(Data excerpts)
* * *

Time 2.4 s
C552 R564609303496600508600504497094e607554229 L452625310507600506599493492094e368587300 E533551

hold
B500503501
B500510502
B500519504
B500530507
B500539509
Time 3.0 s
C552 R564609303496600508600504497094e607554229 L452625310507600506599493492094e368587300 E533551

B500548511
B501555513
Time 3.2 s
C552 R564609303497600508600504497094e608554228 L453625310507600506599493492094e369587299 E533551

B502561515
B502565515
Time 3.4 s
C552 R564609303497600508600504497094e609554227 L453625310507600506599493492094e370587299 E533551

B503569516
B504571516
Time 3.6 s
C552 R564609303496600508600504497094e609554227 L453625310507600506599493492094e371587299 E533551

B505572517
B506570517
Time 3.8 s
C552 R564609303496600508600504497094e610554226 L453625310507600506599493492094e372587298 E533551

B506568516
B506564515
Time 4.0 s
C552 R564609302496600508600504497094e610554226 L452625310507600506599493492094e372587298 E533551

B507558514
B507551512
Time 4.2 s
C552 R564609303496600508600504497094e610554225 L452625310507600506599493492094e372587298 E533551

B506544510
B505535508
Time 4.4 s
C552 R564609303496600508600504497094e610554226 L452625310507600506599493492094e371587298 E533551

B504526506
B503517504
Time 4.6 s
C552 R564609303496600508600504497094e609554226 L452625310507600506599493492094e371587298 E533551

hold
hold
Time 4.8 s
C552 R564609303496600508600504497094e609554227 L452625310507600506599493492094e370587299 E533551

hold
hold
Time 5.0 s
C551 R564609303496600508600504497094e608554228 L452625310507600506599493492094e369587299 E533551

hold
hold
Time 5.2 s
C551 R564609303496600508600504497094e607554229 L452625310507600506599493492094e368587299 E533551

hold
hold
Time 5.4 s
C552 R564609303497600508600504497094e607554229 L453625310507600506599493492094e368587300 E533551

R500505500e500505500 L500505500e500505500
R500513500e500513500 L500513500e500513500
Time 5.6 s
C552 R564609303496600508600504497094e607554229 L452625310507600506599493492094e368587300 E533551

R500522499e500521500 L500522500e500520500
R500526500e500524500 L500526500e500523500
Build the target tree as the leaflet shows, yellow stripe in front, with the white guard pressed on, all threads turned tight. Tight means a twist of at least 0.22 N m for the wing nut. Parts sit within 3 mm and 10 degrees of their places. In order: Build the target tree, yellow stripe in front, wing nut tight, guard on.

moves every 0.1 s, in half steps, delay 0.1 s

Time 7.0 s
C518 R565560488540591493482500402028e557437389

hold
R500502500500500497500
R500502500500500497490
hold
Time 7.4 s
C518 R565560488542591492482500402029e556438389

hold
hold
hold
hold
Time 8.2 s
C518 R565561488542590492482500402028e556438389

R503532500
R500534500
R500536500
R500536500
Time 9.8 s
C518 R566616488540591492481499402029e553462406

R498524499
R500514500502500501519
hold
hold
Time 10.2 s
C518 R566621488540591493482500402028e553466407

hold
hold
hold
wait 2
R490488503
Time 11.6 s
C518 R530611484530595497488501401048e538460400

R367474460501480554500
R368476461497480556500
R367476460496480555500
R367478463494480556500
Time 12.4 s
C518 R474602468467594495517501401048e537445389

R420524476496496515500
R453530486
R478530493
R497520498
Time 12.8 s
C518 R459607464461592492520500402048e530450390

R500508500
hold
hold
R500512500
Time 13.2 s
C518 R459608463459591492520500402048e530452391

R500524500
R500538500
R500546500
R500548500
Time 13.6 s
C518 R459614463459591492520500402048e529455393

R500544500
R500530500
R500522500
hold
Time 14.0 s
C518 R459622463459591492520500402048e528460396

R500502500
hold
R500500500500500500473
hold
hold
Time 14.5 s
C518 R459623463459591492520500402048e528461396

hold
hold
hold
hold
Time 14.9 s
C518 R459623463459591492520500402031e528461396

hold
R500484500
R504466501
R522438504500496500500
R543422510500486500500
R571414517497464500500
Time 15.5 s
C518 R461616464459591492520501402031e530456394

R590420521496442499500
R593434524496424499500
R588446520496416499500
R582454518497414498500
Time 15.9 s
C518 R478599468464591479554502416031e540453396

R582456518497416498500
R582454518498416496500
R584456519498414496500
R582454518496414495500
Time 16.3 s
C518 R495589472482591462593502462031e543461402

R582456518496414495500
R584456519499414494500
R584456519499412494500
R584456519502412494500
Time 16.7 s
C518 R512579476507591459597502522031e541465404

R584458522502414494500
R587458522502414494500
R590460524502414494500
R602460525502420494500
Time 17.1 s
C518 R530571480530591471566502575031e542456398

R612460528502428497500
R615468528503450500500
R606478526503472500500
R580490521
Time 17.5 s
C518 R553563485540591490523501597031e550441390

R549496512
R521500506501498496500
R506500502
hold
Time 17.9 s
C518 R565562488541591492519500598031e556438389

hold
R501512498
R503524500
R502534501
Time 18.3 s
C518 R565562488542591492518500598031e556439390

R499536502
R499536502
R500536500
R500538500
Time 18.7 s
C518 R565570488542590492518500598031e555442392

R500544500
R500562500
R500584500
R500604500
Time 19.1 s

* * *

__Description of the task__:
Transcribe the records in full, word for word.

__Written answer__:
Time 2.4 s
C552 R564609303496600508600504497094e607554229 L452625310507600506599493492094e368587300 E533551

hold
B500503501
B500510502
B500519504
B500530507
B500539509
Time 3.0 s
C552 R564609303496600508600504497094e607554229 L452625310507600506599493492094e368587300 E533551

B500548511
B501555513
Time 3.2 s
C552 R564609303497600508600504497094e608554228 L453625310507600506599493492094e369587299 E533551

B502561515
B502565515
Time 3.4 s
C552 R564609303497600508600504497094e609554227 L453625310507600506599493492094e370587299 E533551

B503569516
B504571516
Time 3.6 s
C552 R564609303496600508600504497094e609554227 L453625310507600506599493492094e371587299 E533551

B505572517
B506570517
Time 3.8 s
C552 R564609303496600508600504497094e610554226 L453625310507600506599493492094e372587298 E533551

B506568516
B506564515
Time 4.0 s
C552 R564609302496600508600504497094e610554226 L452625310507600506599493492094e372587298 E533551

B507558514
B507551512
Time 4.2 s
C552 R564609303496600508600504497094e610554225 L452625310507600506599493492094e372587298 E533551

B506544510
B505535508
Time 4.4 s
C552 R564609303496600508600504497094e610554226 L452625310507600506599493492094e371587298 E533551

B504526506
B503517504
Time 4.6 s
C552 R564609303496600508600504497094e609554226 L452625310507600506599493492094e371587298 E533551

hold
hold
Time 4.8 s
C552 R564609303496600508600504497094e609554227 L452625310507600506599493492094e370587299 E533551

hold
hold
Time 5.0 s
C551 R564609303496600508600504497094e608554228 L452625310507600506599493492094e369587299 E533551

hold
hold
Time 5.2 s
C551 R564609303496600508600504497094e607554229 L452625310507600506599493492094e368587299 E533551

hold
hold
Time 5.4 s
C552 R564609303497600508600504497094e607554229 L453625310507600506599493492094e368587300 E533551

R500505500e500505500 L500505500e500505500
R500513500e500513500 L500513500e500513500
Time 5.6 s
C552 R564609303496600508600504497094e607554229 L452625310507600506599493492094e368587300 E533551

R500522499e500521500 L500522500e500520500
R500526500e500524500 L500526500e500523500
Build the target tree as the leaflet shows, yellow stripe in front, with the white guard pressed on, all threads turned tight. Tight means a twist of at least 0.22 N m for the wing nut. Parts sit within 3 mm and 10 degrees of their places. In order: Build the target tree, yellow stripe in front, wing nut tight, guard on.

moves every 0.1 s, in half steps, delay 0.1 s

Time 7.0 s
C518 R565560488540591493482500402028e557437389

hold
R500502500500500497500
R500502500500500497490
hold
Time 7.4 s
C518 R565560488542591492482500402029e556438389

hold
hold
hold
hold
Time 8.2 s
C518 R565561488542590492482500402028e556438389

R503532500
R500534500
R500536500
R500536500
Time 9.8 s
C518 R566616488540591492481499402029e553462406

R498524499
R500514500502500501519
hold
hold
Time 10.2 s
C518 R566621488540591493482500402028e553466407

hold
hold
hold
wait 2
R490488503
Time 11.6 s
C518 R530611484530595497488501401048e538460400

R367474460501480554500
R368476461497480556500
R367476460496480555500
R367478463494480556500
Time 12.4 s
C518 R474602468467594495517501401048e537445389

R420524476496496515500
R453530486
R478530493
R497520498
Time 12.8 s
C518 R459607464461592492520500402048e530450390

R500508500
hold
hold
R500512500
Time 13.2 s
C518 R459608463459591492520500402048e530452391

R500524500
R500538500
R500546500
R500548500
Time 13.6 s
C518 R459614463459591492520500402048e529455393

R500544500
R500530500
R500522500
hold
Time 14.0 s
C518 R459622463459591492520500402048e528460396

R500502500
hold
R500500500500500500473
hold
hold
Time 14.5 s
C518 R459623463459591492520500402048e528461396

hold
hold
hold
hold
Time 14.9 s
C518 R459623463459591492520500402031e528461396

hold
R500484500
R504466501
R522438504500496500500
R543422510500486500500
R571414517497464500500
Time 15.5 s
C518 R461616464459591492520501402031e530456394

R590420521496442499500
R593434524496424499500
R588446520496416499500
R582454518497414498500
Time 15.9 s
C518 R478599468464591479554502416031e540453396

R582456518497416498500
R582454518498416496500
R584456519498414496500
R582454518496414495500
Time 16.3 s
C518 R495589472482591462593502462031e543461402

R582456518496414495500
R584456519499414494500
R584456519499412494500
R584456519502412494500
Time 16.7 s
C518 R512579476507591459597502522031e541465404

R584458522502414494500
R587458522502414494500
R590460524502414494500
R602460525502420494500
Time 17.1 s
C518 R530571480530591471566502575031e542456398

R612460528502428497500
R615468528503450500500
R606478526503472500500
R580490521
Time 17.5 s
C518 R553563485540591490523501597031e550441390

R549496512
R521500506501498496500
R506500502
hold
Time 17.9 s
C518 R565562488541591492519500598031e556438389

hold
R501512498
R503524500
R502534501
Time 18.3 s
C518 R565562488542591492518500598031e556439390

R499536502
R499536502
R500536500
R500538500
Time 18.7 s
C518 R565570488542590492518500598031e555442392

R500544500
R500562500
R500584500
R500604500
Time 19.1 s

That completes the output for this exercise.